O dilema de Milei tanto sobre o Brasil quanto sobre a China é que o país dele depende desses parceiros, mesmo que o novo presidente não goste.
A Argentina recebeu créditos da China e teve momentos em que a sua possibilidade de continuar comercializando dependeu do socorro chinês.
O sr. foi o ministro da Fazenda que lançou o real. A Argentina, com inflação em 12 meses acima de 140%, precisa de um ‘Plano Real’?
Na época em que fui ministro, [o presidente Carlos] Menem e o [ministro da Economia Domingo] Cavallo comandavam a Argentina e parecia que tudo estava dando certo.
Cavallo tinha conseguido eliminar a inflação de uma hora para outra, com a conversibilidade, em que um peso valia um dólar. Era uma ideia um pouco parecida com a de Milei, e na época muitos analistas achavam que o Plano Real era gradual demais e que demoraria para produzir efeitos, enquanto o plano argentino produzia efeitos imediatos.
Cavallo me disse pessoalmente que o Brasil deveria seguir o caminho deles. Vamos completar 30 anos com a mesma moeda, que não é perfeita, mas lá na Argentina o plano acabou em lágrimas.
Os argentinos têm uma certa tendência ao radicalismo enquanto aqui tendemos ao gradualismo. As duas abordagens têm defeitos, mas eles têm o que chamam de ‘tremendismo’, querem fazer todas as coisas de uma hora para outra, isso em geral não dá certo.
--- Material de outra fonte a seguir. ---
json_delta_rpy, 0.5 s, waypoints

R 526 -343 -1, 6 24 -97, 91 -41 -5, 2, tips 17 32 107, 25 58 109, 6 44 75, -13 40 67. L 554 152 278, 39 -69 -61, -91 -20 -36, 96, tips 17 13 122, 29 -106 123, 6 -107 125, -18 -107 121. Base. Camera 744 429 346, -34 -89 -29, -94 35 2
O diagnóstico da equipe do real era que a inflação brasileira era heterodoxa e precisava desindexar a economia, algo que ainda não foi plenamente resolvido.
A economia da Argentina tem muito defeitos, mas tenho a impressão de que o nível de indexação lá é menor. Eles precisariam de uma equipe com uma ideia original, que adotasse as medidas de acordo com as necessidades locais.